I don't need to see any more. I turn the set off and sit in the dark. I have work to do, a man to visit, an employee to terminate, a monster to erase, a horrible woman that held me while I wept, told me it would be okay, and pressed up against me in the dark.
Am I worse?
Am I any better?
Does it matter?
I stand in the postage-stamp-sized backyard over a small fire pit, the quiet of the dark sky around me. I've taken an old chair that was standing back here and broken it into pieces, the anger easily at my fingertips, breaking off the chair legs, a muddy slush beneath my feet as I turn in circles in the snow. I crumple newspaper that I pulled from the garbage cans, tear to pieces cardboard cereal boxes, Lucky Charms and Count Chocula, a twinge in my gut, and the fire is ready to go.

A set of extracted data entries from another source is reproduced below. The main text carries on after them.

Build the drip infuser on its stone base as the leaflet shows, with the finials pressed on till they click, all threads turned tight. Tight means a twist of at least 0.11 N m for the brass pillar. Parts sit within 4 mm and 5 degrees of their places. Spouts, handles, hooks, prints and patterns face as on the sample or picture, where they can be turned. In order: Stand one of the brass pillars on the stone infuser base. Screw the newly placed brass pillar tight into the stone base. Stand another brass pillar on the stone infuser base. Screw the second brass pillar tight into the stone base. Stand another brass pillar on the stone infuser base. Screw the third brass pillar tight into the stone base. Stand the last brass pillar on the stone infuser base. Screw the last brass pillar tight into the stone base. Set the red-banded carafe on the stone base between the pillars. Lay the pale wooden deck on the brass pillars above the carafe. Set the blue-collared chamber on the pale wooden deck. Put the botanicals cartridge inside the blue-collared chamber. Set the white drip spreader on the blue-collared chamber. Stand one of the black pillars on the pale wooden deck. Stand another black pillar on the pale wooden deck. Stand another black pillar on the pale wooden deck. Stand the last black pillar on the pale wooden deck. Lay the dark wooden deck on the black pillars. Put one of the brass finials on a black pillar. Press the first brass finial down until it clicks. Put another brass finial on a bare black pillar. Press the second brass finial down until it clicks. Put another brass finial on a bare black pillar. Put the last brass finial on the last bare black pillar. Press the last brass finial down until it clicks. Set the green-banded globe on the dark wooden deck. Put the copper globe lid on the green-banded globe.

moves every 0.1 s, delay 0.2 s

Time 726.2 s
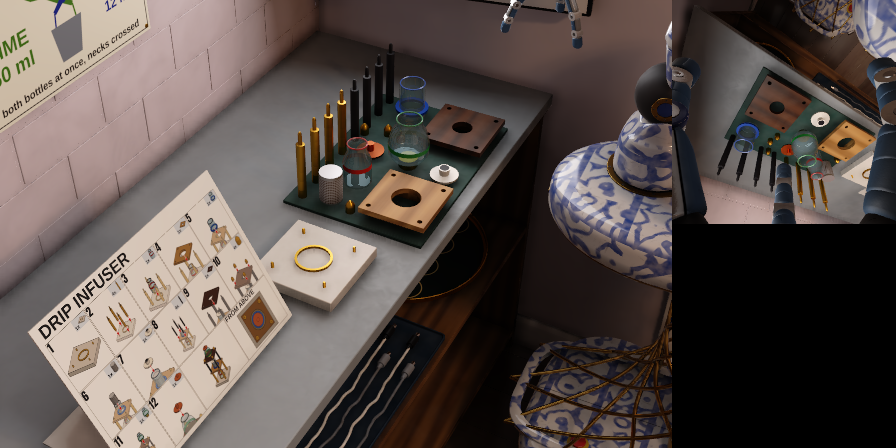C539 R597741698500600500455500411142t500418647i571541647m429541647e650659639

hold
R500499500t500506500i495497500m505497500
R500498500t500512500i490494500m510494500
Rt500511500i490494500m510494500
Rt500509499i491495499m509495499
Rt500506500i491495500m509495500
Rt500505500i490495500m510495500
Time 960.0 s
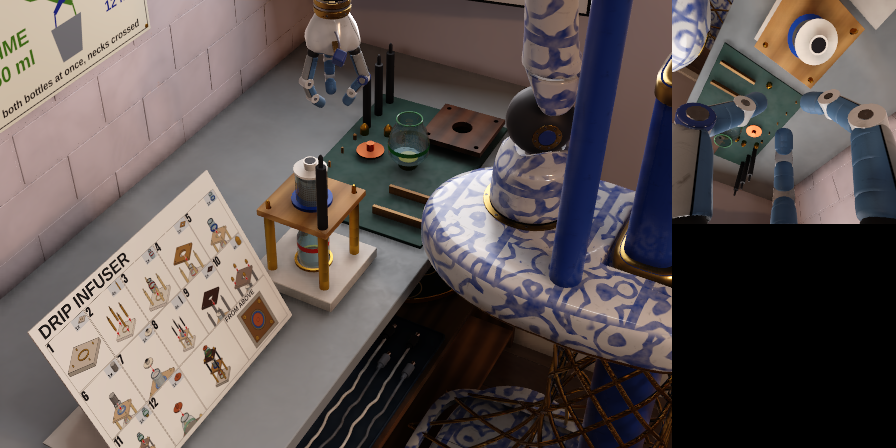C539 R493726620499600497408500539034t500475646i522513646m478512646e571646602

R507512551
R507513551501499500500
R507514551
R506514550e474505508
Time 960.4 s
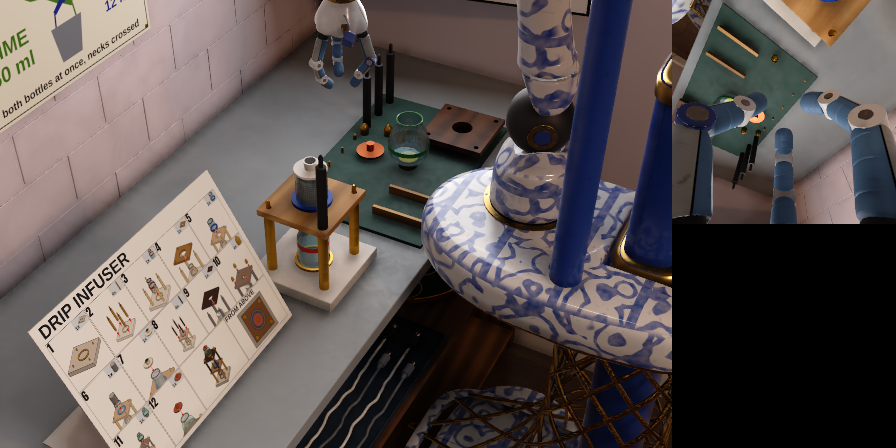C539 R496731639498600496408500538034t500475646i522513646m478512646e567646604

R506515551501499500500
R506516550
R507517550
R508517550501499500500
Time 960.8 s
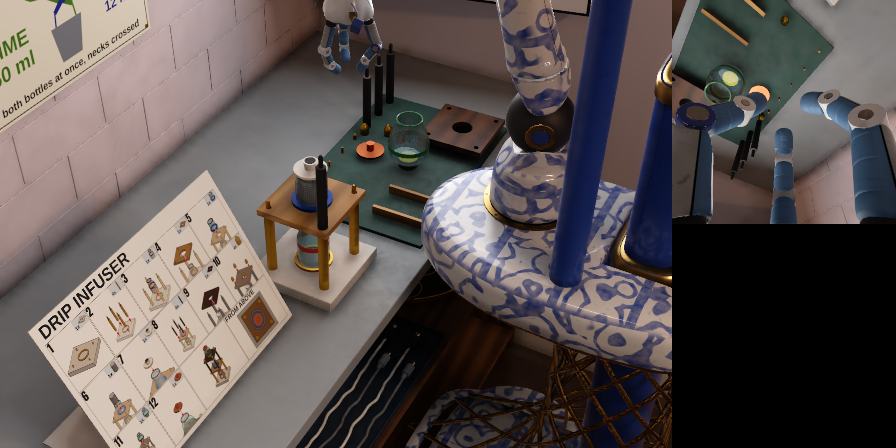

I bend over and hold out the lighter, the one from Damon's apartment. I light the paper, and it smokes, and slowly starts to burn.
I stare at the red flickering light, waiting for it to catch, the videotape clattering in my coat pocket. What good has my work done if Holly is out there abducting children, and other dark deeds? It seems pointless now. For some reason I believed that Vlad was doing something good, ridding the world of these predators and abusers. And maybe he was. Maybe that work that Holly did was before his time, before she worked for him. And now she has to go. I don't know. I'm not buying it. I think I need to talk to Vlad. He said he had some news for me, and I remember the man, the employee I'm now destined to let go, his talk of fires, faked deaths, ghost families living separate lives. Is any of it true? Is he as delusional as I am, was he simply wishing for this to be a reality and not some hallucination, exhausted and strung out on whatever those pills are, unstable to say the least?
I think I have to ask him a few more questions. I know where the morgue is, it isn't that far. I'll put that on my to-do list, stop by and talk to the staff, see if they remember me, I have to risk it. I'll be out that way soon enough, when I go to see Holly. I can't give myself that hope yet, that they may still be alive. It complicates things beyond reason, beyond what I can handle.
The fire is a steady blaze now, so I toss the tape in. It lands in the center, the plastic melting quickly. I reach into my other pocket and pull out the envelope. I know his face, and I know where he lives. I can't keep looking at him, that stupid ring in his nose. It's me in three months, farther down the road, more of a shell, about at the end of it all, and I don't need to see that. I toss it in and stare at the flames. I sip the bourbon and try to remember the face of my wife.